Visions is a three part, 24 bar tune that is repeated twice before the solos burst forth. Eddie provides an eighth note, double time feel to the pulse. This sort of pulse and the long exposition are characteristic of Miles' music circa 1967. But this music is Larry Young all the way.
Trip Merchant also has elements that Larry and Miles shared at the time. Eddie rides a smooth, irresistible double time rhythm with a casual, but fully felt backbeat and those occasional, appropriate drum explosions. Larry is the prince of darkness here, weaving a solo with long, spacial, dark tones that logically spiral up into a tour de force. Lee Morgan leaps into the thick of things with his finest solo of the date, followed by a crisp and empathetic tenor solo from Herbert.
Love Drops is not the sentimental ballad that the title might suggest, but rather a solid, muscular jazz samba, performed with conviction and verve.
It might have been Larry's lack of public acceptance or an occasional fluff in the ensemble statements or the changing climate at Blue Note that caused this last date to remain unheard all these years. But the music remains fresh and vital. And its importance has increased, sadly enough, with the deaths of Larry and Lee.
Soon after this date, Larry would help to change the face of music as one third of Tony Williams' Lifetime with guitarist John McLaughlin. This trio was the first and, without a doubt, most honest and creative ensemble in fusion music. They spawned many imitators, including McLaughlin's own Mahavishnu Orchestra. Yet nothing matched the energy, excitement, dynamics, personality and creativity of Lifetime. Fusion became a sterile, predictable, manufactured form of what was meant to be startling and revolutionary. And everyone went to the bank, except Larry and Tony.
Larry also recorded a still unissued 15 minute jam with Jimi Hendrix in the same year and participated in Miles' Bitches Brew. In the early seventies, he recorded with John McLaughlin and Carlos Santana and made another album of his own for the definct Perception label with Pharoah Sanders among the sidemen.
In the middle of the decade, while still freelancing on the jazz scene, he tried to enter the funk sweepstakes, making two misguided albums for Arista. The albums didn't sell, which left Larry baffled and frustrated. He could not understand why musicians of far less ability and vision were so successful, while his efforts in the same idiom were not. More than once, I tried to explain that those others of lesser talent meant what they were doing while he was only intellectually trying to reproduce it. But Larry's personal frustration was never to be abated. He knew his worth, his foresight and his innovations, and that made his lack of recognition all the more disheartening.
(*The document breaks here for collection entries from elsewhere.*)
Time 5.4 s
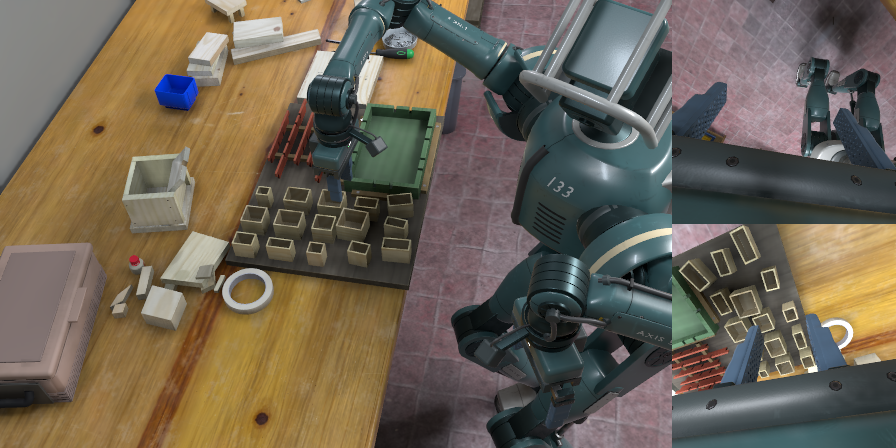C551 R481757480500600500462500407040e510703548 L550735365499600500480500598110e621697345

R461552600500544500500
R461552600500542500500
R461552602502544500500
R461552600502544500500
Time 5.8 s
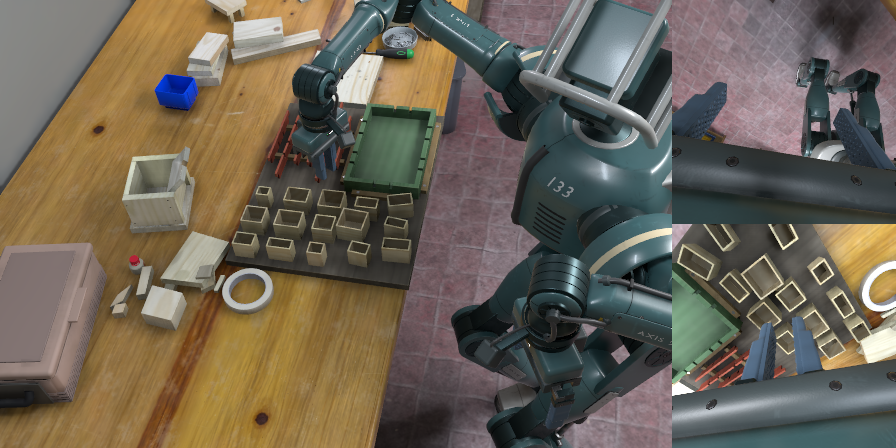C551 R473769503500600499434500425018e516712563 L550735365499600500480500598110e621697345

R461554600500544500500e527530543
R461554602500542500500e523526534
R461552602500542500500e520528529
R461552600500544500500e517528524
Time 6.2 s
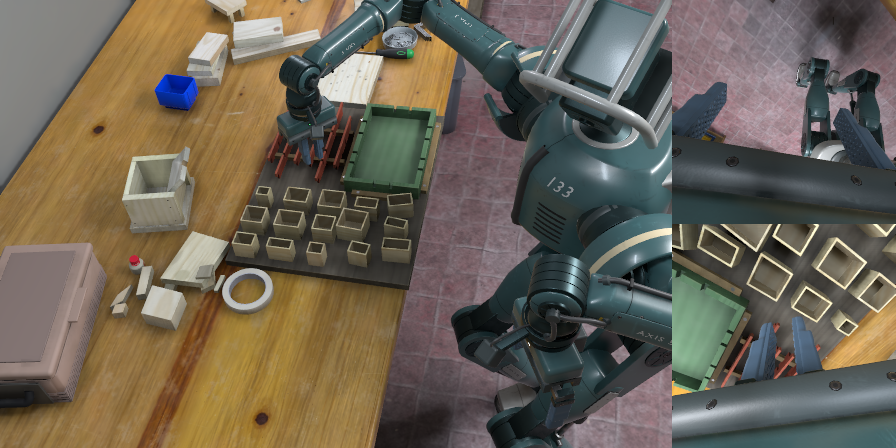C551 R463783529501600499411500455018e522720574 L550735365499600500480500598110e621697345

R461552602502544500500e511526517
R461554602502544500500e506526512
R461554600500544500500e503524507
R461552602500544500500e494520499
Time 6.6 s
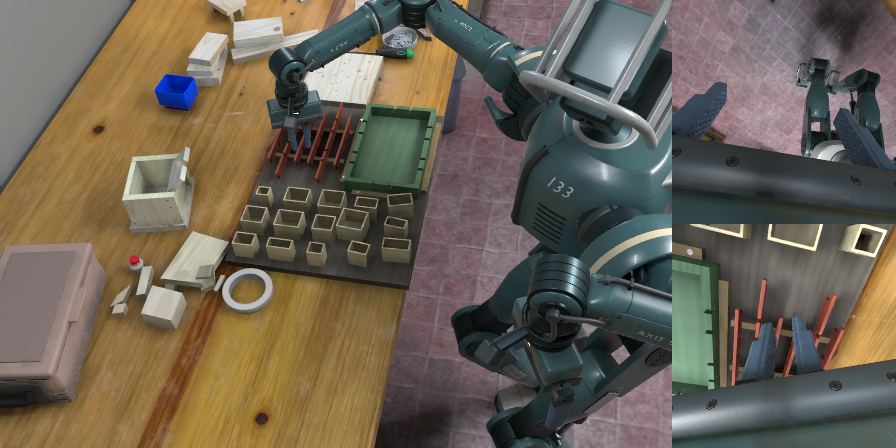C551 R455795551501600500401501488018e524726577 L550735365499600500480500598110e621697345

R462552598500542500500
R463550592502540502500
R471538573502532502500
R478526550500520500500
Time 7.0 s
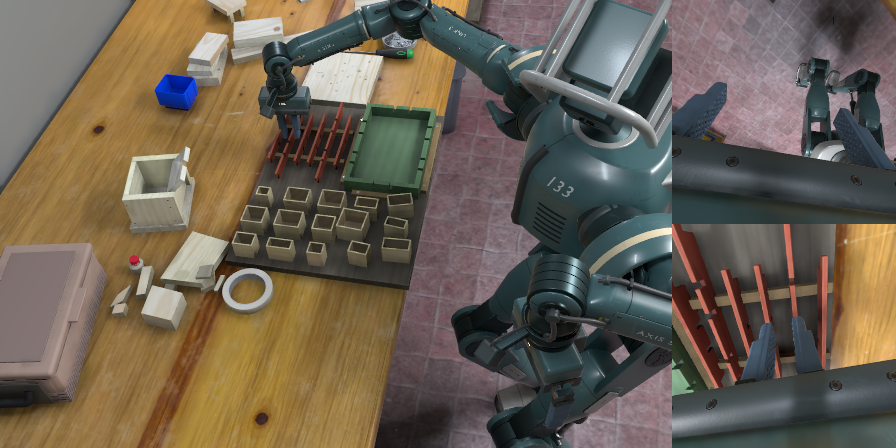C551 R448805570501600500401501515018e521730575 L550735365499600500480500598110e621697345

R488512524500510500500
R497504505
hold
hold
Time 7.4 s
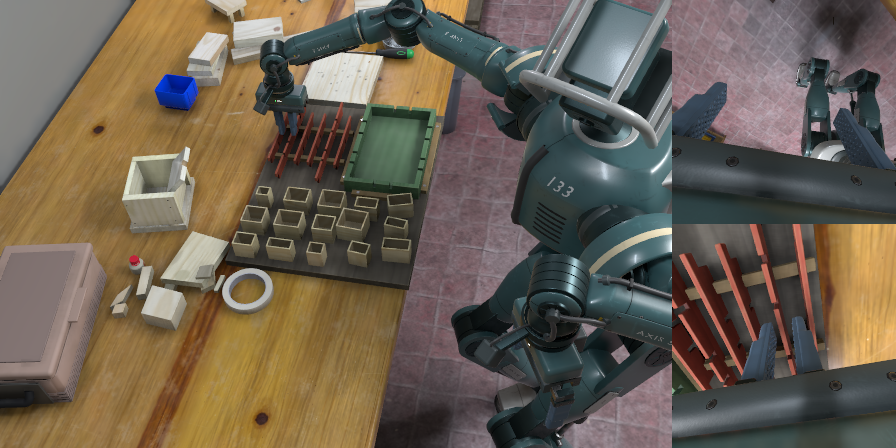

He spent 1977 gigging with Houston Person, Jimmy Ponder and others, as well as leading his own group with tenor saxophonist Buddy Terry and drummer Joe Chambers. That phase is his work culminated with a duet album with Chambers for Muse Records.
On Tuesday, March 28, 1978, Larry's wife gave birth. His rather lucrative deal with Warner Bros. Records was finalized. And he was to open that night at a New York club with his new band. But Larry lay that afternoon in a hospital bed. And on Thursday, March 30, Larry Young died a needless death, a victim of the widespread disease known as hospital negligence and incompetence.
Larry was a wise, kind and loving man whose imposing stature was betrayed by his gentleness. He was a versatile, inventive and singular musician. We will miss the man and his music very much.